The ballot must be voted before the close of polls.

Tuesday’s election is not the first runoff for Ironton mayor. The first election after the charter was adopted switching the city’s government from manager to mayor was also a runoff.

That was in November 1980 when nine candidates wanted to be the city’s first elected leader. Then, as now, the top two vote getters did not get 40 percent. However, Walter Kesterson, city auditor, pulled only 23.9 percent to Ironton businessman William Sheridan’s 22.3 percent.

That night it was a horse race with Sheridan pulling ahead for the first 10 precincts but a last-minute sprint put Kesterson over the top with a 109-vote lead.

Two weeks later on Nov. 18, that margin went up by only 38 votes, but it was enough to switch victors. Sheridan became Ironton’s first mayor.

In that election 5,025 of the city’s 8,200 registered voters participated. Seven hundred of those were absentee voters.
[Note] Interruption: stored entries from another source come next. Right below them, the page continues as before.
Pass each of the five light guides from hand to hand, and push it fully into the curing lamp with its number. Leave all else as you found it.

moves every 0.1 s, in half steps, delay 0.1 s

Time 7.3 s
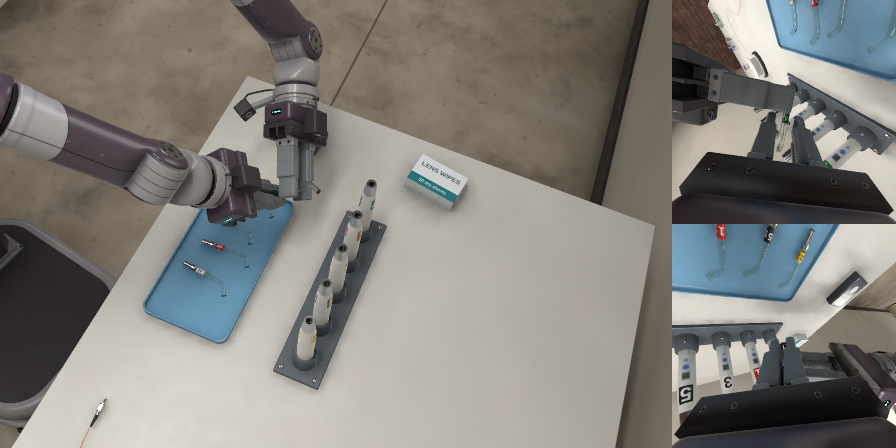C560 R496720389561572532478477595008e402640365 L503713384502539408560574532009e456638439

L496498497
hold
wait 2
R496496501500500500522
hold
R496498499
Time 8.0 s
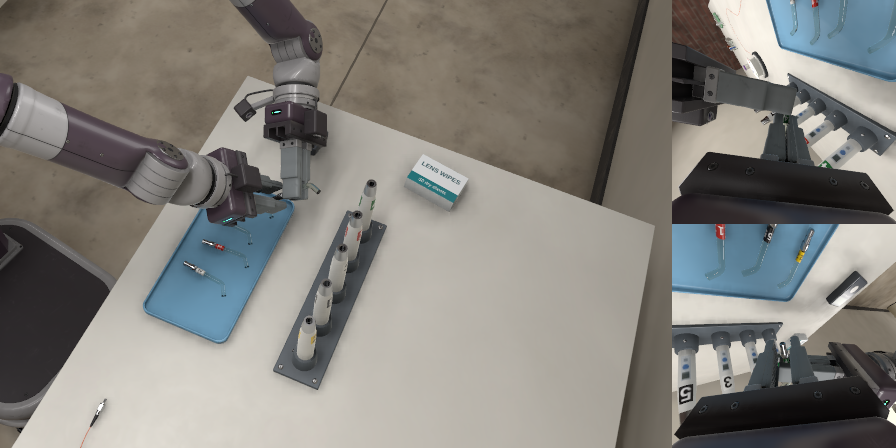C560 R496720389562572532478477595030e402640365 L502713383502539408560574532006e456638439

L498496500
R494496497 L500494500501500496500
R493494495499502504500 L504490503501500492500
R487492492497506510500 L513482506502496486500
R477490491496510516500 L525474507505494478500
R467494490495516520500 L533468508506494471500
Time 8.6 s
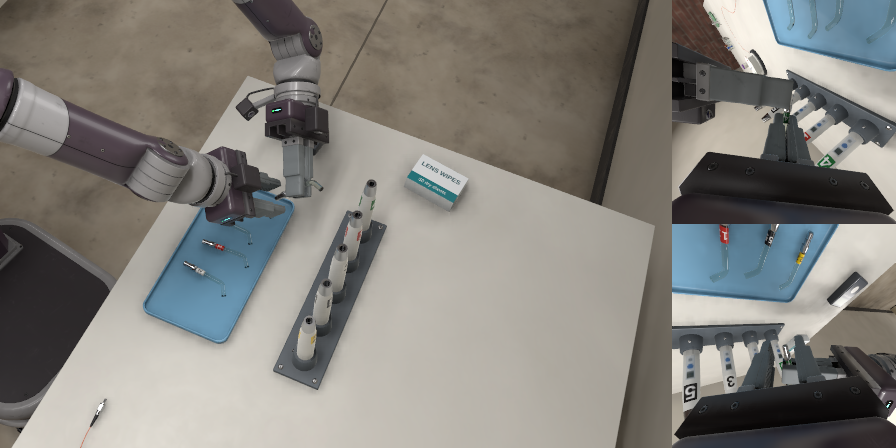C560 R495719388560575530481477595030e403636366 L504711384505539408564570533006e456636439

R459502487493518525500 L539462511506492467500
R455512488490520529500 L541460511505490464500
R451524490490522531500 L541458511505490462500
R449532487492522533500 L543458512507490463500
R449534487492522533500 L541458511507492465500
Today there are 7,528 registered voters.

But that was a different time, according to McCown.

“The laws have changed from then,” he said. “That is my understanding from people who were involved in the election.”

What hasn’t changed is that 1980 board of elections and 2015 board want the city charter changed.

Bob Griffith, who was on the BOE in 1980, publicly stated the night of the runoff that he wanted an amendment to the charter delaying the date of the runoff.

Likewise so does the current board that formally offered to Ironton city solicitors, Mack Anderson and Robert Anderson, to draft proposals to make that change.

“We are frustrated and angered that we are not permitted by law to allow everybody to vote absentee,” McCown said. “It is the problem with the timing in Ironton’s charter and how it conflicts with state law. We reiterate the (earlier) board’s comment that Ironton needs to revamps its charter.”